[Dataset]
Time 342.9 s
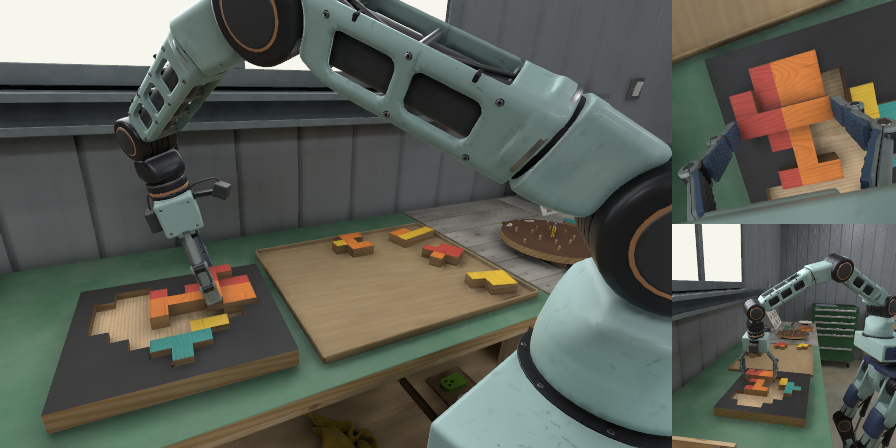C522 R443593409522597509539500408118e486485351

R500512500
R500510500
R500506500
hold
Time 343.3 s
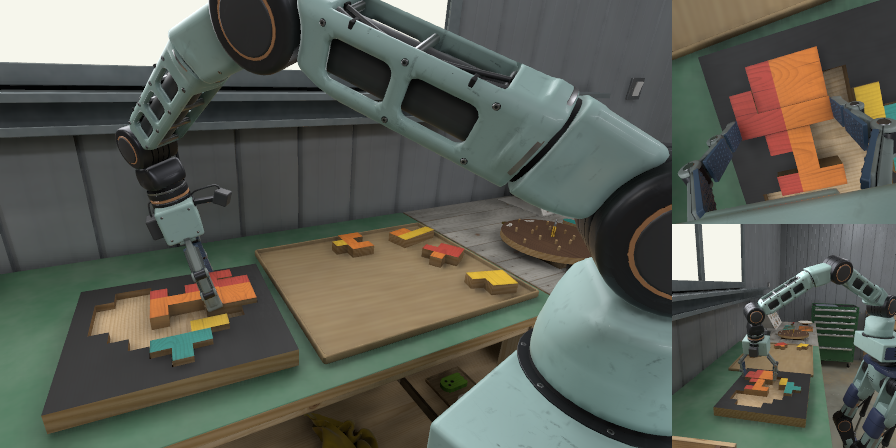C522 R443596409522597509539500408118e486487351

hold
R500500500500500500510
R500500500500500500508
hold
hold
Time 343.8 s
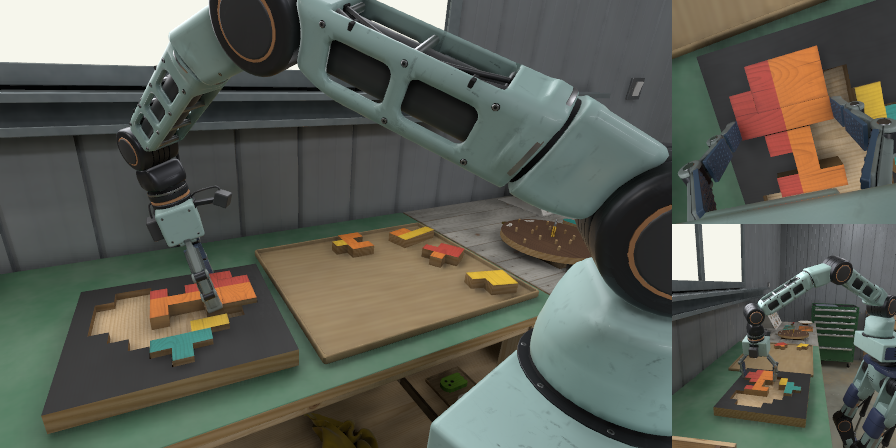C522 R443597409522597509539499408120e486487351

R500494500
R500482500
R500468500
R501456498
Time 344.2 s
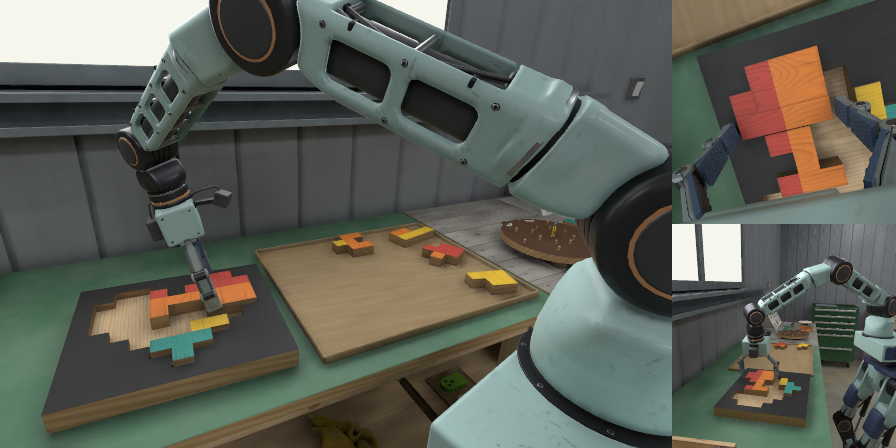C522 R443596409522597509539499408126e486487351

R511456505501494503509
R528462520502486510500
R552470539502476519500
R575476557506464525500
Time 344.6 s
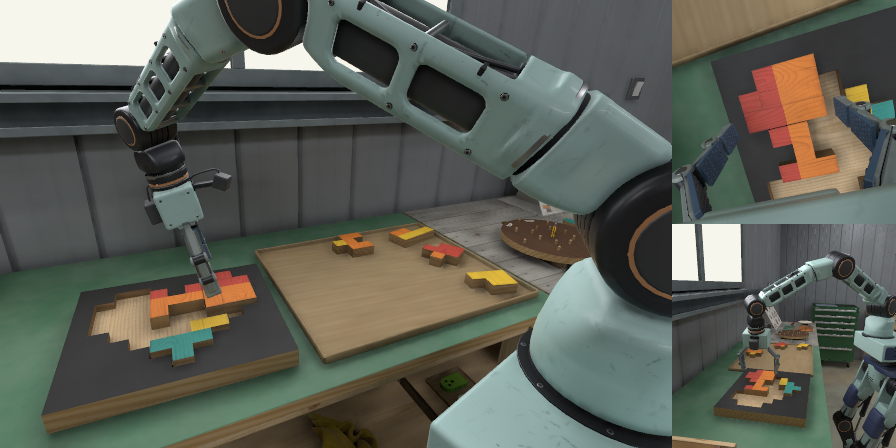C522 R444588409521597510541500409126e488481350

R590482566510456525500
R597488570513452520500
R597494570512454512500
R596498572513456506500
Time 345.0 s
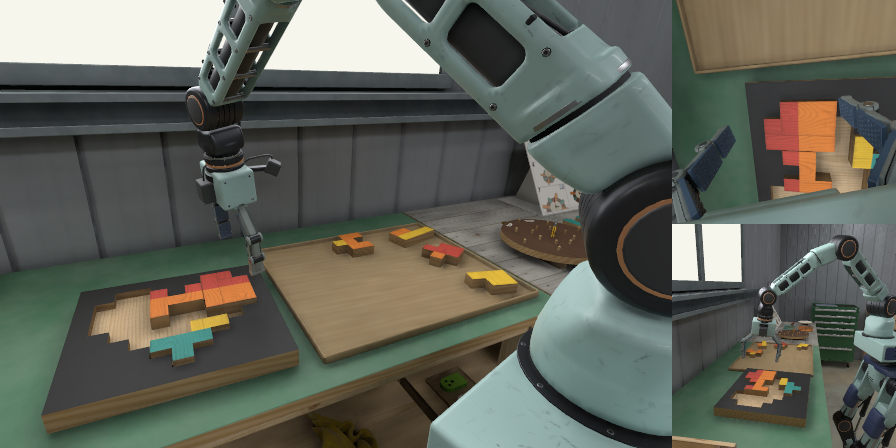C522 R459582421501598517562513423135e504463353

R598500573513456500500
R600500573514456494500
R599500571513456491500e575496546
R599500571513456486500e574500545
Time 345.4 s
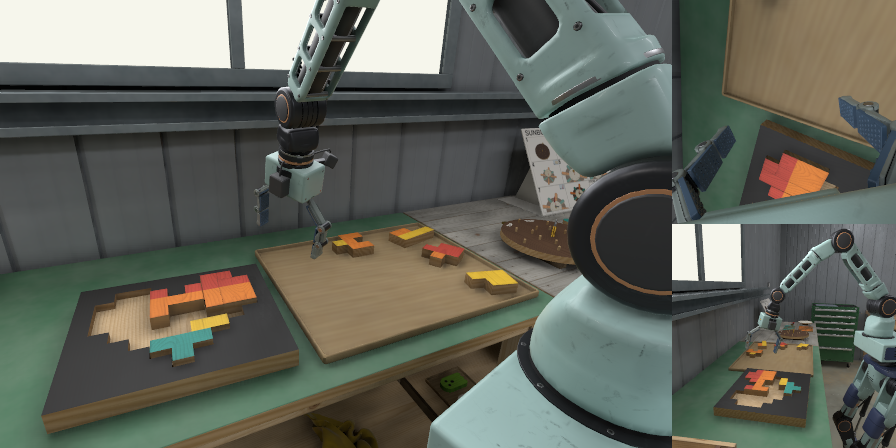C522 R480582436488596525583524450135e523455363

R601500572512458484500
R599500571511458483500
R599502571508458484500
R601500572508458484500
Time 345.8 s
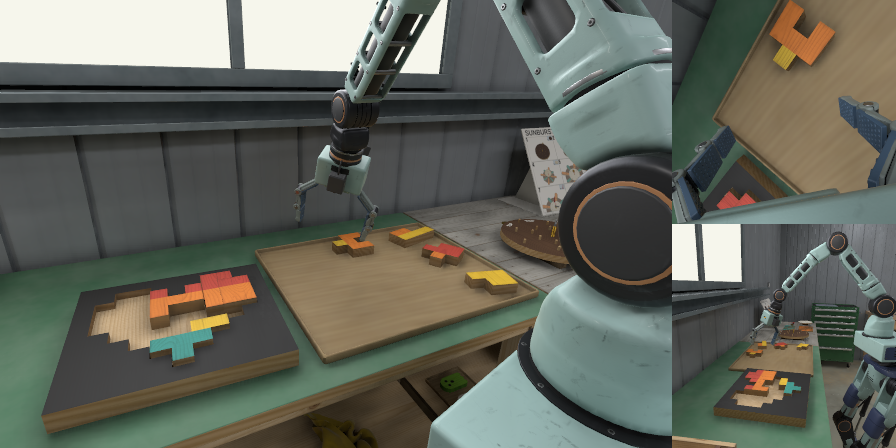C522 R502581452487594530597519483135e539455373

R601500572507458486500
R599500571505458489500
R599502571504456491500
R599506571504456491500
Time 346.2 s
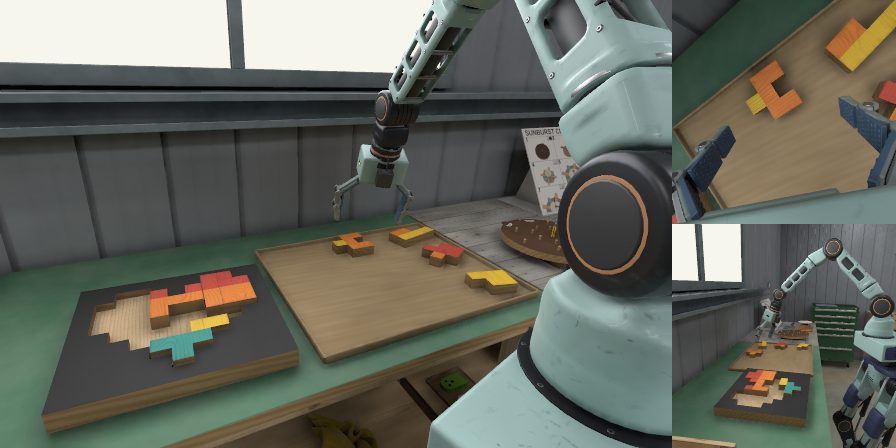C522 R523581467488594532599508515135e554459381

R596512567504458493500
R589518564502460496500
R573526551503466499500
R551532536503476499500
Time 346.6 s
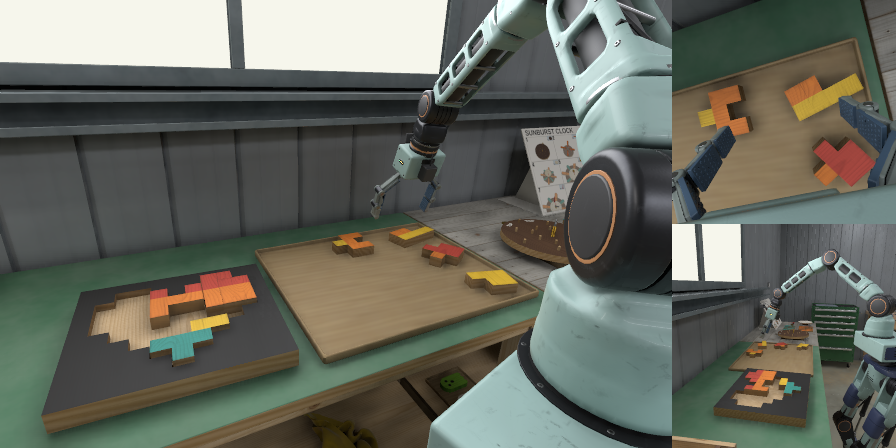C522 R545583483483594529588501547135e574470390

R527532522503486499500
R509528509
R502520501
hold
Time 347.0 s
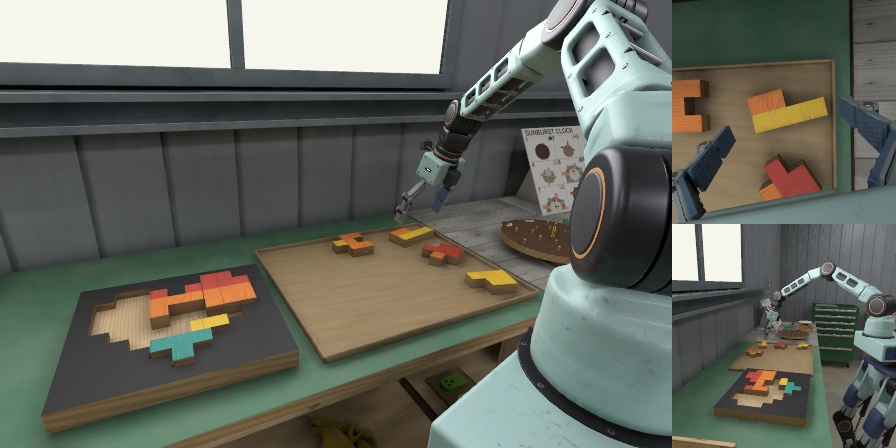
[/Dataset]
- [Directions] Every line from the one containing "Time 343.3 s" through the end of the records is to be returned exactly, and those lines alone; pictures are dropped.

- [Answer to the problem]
Time 343.3 s
C522 R443596409522597509539500408118e486487351

hold
R500500500500500500510
R500500500500500500508
hold
hold
Time 343.8 s
C522 R443597409522597509539499408120e486487351

R500494500
R500482500
R500468500
R501456498
Time 344.2 s
C522 R443596409522597509539499408126e486487351

R511456505501494503509
R528462520502486510500
R552470539502476519500
R575476557506464525500
Time 344.6 s
C522 R444588409521597510541500409126e488481350

R590482566510456525500
R597488570513452520500
R597494570512454512500
R596498572513456506500
Time 345.0 s
C522 R459582421501598517562513423135e504463353

R598500573513456500500
R600500573514456494500
R599500571513456491500e575496546
R599500571513456486500e574500545
Time 345.4 s
C522 R480582436488596525583524450135e523455363

R601500572512458484500
R599500571511458483500
R599502571508458484500
R601500572508458484500
Time 345.8 s
C522 R502581452487594530597519483135e539455373

R601500572507458486500
R599500571505458489500
R599502571504456491500
R599506571504456491500
Time 346.2 s
C522 R523581467488594532599508515135e554459381

R596512567504458493500
R589518564502460496500
R573526551503466499500
R551532536503476499500
Time 346.6 s
C522 R545583483483594529588501547135e574470390

R527532522503486499500
R509528509
R502520501
hold
Time 347.0 s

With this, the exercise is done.